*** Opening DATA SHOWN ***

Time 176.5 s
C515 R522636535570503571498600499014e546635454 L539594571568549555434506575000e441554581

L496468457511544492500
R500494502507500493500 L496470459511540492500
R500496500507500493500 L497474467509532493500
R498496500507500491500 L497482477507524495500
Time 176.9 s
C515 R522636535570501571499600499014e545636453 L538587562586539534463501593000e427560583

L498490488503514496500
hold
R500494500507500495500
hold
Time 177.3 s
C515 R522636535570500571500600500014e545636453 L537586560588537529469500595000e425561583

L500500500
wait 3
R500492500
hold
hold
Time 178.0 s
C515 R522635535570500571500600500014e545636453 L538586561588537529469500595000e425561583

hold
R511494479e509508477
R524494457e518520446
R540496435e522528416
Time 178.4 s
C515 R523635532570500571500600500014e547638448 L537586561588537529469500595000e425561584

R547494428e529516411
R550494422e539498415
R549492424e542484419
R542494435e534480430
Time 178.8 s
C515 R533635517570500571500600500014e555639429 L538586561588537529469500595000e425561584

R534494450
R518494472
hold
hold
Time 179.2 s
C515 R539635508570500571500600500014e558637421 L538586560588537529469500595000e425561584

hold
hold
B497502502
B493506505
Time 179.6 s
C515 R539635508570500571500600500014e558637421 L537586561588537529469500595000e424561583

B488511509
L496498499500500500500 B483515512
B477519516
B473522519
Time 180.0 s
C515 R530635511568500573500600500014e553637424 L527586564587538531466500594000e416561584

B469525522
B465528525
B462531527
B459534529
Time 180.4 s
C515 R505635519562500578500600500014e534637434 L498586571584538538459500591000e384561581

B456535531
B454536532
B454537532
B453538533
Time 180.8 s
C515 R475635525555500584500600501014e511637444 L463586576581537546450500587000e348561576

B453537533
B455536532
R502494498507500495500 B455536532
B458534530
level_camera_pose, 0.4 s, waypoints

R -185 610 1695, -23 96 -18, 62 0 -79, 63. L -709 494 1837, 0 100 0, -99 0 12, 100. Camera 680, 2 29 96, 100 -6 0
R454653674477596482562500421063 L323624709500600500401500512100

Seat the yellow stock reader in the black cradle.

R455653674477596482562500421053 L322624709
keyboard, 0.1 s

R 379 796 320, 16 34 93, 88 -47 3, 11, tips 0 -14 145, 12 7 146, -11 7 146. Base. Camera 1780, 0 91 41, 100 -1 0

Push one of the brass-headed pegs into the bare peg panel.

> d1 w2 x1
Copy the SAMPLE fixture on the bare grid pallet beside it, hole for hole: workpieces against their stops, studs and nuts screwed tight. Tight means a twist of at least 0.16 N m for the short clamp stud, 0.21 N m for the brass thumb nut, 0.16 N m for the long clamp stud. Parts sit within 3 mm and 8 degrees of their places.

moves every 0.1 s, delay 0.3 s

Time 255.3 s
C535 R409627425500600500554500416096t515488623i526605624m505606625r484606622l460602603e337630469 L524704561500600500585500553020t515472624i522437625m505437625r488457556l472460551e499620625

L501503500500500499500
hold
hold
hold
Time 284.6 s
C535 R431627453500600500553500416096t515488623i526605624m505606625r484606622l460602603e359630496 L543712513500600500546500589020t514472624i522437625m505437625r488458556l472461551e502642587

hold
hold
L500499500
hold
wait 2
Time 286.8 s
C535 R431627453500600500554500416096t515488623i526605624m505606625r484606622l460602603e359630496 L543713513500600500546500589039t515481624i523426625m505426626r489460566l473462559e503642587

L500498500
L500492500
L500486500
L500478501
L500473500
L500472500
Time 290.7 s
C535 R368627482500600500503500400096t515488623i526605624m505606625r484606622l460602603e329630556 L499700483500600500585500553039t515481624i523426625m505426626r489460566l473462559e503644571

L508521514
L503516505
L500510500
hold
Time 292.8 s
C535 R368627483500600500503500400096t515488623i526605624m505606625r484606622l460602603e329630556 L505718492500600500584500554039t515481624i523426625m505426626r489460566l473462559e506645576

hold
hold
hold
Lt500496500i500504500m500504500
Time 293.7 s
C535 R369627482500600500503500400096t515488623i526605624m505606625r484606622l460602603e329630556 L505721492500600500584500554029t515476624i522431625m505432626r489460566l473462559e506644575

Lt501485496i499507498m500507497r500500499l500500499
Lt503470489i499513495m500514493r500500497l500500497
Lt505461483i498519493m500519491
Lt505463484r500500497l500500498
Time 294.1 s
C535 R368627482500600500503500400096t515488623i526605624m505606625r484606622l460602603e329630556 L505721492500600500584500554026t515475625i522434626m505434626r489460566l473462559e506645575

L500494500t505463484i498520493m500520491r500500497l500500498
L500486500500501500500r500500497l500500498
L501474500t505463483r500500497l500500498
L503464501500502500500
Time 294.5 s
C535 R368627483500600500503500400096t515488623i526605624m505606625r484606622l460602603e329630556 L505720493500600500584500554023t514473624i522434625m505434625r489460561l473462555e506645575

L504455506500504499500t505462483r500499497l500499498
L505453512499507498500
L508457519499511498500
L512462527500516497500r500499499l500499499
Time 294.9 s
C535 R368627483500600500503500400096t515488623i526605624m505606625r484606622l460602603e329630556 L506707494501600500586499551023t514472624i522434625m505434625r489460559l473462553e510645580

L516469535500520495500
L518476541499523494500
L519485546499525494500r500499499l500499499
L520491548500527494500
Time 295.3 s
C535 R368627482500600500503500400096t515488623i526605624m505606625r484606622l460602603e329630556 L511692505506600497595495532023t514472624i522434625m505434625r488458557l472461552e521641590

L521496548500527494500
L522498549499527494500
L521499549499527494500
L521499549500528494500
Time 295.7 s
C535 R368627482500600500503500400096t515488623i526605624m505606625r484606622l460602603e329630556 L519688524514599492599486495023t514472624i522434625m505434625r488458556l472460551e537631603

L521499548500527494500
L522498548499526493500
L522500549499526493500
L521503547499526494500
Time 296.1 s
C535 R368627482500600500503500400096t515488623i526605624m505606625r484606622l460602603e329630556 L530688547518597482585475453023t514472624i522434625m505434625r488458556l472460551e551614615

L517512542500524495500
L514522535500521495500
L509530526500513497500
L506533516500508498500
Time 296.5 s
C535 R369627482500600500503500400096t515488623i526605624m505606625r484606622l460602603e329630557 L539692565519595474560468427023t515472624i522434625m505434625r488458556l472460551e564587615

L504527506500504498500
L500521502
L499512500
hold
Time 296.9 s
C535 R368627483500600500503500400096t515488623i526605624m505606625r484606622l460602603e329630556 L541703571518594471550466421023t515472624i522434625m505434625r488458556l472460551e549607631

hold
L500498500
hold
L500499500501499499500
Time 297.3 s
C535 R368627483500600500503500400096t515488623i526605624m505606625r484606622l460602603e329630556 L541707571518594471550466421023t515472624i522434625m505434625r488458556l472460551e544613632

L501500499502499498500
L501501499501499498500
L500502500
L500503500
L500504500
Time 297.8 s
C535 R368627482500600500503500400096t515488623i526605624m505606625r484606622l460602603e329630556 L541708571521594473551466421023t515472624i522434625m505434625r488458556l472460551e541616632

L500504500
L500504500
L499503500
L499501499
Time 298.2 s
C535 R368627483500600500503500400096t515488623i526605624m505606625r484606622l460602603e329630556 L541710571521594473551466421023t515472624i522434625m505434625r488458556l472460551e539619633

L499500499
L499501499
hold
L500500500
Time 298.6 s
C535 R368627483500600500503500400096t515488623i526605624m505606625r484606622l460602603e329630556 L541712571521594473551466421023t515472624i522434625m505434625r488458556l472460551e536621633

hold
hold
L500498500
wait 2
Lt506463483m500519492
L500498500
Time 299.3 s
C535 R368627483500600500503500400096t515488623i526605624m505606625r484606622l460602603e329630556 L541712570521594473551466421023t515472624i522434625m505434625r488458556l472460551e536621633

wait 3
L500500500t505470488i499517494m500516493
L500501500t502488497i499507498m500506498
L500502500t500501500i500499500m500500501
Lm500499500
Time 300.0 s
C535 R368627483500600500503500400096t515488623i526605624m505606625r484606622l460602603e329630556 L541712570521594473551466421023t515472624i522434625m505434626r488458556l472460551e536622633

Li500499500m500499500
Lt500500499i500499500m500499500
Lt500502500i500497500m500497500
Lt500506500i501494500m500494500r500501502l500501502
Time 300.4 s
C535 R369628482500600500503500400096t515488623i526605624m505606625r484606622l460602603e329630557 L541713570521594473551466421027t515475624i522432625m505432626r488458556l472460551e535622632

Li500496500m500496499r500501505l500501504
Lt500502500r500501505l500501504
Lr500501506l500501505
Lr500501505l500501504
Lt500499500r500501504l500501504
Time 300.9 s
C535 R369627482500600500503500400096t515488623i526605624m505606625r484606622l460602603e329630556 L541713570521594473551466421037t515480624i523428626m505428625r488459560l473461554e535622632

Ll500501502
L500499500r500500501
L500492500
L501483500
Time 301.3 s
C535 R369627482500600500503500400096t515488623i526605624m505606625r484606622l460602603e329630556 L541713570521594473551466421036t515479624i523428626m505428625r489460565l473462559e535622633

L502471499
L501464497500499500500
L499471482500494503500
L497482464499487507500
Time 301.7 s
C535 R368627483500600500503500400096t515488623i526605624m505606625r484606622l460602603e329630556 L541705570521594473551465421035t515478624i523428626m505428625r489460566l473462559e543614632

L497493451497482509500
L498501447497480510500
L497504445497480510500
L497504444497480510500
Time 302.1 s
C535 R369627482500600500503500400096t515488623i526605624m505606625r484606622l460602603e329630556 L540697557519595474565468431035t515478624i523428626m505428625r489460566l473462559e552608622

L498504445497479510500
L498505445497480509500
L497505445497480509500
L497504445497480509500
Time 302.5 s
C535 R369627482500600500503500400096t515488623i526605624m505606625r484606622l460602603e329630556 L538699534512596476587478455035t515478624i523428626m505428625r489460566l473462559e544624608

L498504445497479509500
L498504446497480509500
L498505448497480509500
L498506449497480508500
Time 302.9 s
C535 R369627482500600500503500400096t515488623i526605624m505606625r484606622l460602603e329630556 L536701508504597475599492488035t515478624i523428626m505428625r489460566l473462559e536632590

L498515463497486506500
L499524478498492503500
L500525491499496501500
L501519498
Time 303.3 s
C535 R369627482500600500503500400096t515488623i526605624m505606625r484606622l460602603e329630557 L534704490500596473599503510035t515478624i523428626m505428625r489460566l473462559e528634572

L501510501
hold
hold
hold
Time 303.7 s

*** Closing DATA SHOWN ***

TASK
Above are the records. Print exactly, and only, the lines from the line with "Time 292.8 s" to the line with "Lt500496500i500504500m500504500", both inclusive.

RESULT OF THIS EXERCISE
Time 292.8 s
C535 R368627483500600500503500400096t515488623i526605624m505606625r484606622l460602603e329630556 L505718492500600500584500554039t515481624i523426625m505426626r489460566l473462559e506645576

hold
hold
hold
Lt500496500i500504500m500504500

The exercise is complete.